Пути и лица. О русской литературе XX века | страница 67
Возвращаясь же к поэзии зарубежья, где взаимодействие традиции и авангарда шло, прежде всего (как доминирующая тенденция), под знаком приверженности традиции, замечу, что очевидным «исключением из правила» была, конечно, М.Цветаева, чья поэзия 1920-х годов явно выламывалась из этой тенденции. Это тогда же заметил Ходасевич, указавший (в рецензии на сказку «Молодец», 1925 г.) на особую роль «заумной» стихии у Цветаевой [129]. Эта же тяга к усложнению средств поэтического выражения, внимание к опыту авангарда заметны во многих произведениях Цветаевой 1920-х годов — скажем, в «Крысолове» (1925), где в уста Флейты не случайно вложена мысль — основная для футуристов-заумниково верховенстве звука над смыслом:
«Словарю — / Смыслов нищему корчмарю, / Делу рук — / Кто поверит, когда есть звук: / Царь и жрец». Не случайно и записанное Цветаевой в 1925 году размышление о зашифрованности стиха и о роли бессознательного в искусстве, сближающее ее творческую позицию с позицией Мандельштама и Кузмина в те же годы и с устремлениями русского и европейского авангарда 1920-х годов (прежде всего, сюрреализма): «Есть вещи, которые можно только во сне. Те же — в стихах. Некая зашифрованность сна и стиха, вернее: обнаженность сна – зашифрованность стиха. Что-то от семи покрывал, внезапно сорванных. Под седьмым покрывалом — ничего: Ничто: воздух: Психея. Будемте же любить седьмое покрывало: “искусство”» [130].

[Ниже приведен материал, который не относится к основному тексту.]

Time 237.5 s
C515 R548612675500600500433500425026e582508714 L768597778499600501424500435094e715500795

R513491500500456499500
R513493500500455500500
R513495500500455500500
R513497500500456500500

При всей неслучайности возникновения противоположных векторов поэтического развития в России и в зарубежье, не только этим определялось соотношение двух путей русской поэзии в 1920-1930-е годы. Здесь явственно давали знать о себе черты родства, общности истоков, причастности к одному культурному наследию. Даже в 1920-е годы, в пору активизации радикальных литературных групп, ориентация на традицию, на классический русский стих оставалась и в России ведущим фактором поэтического развития.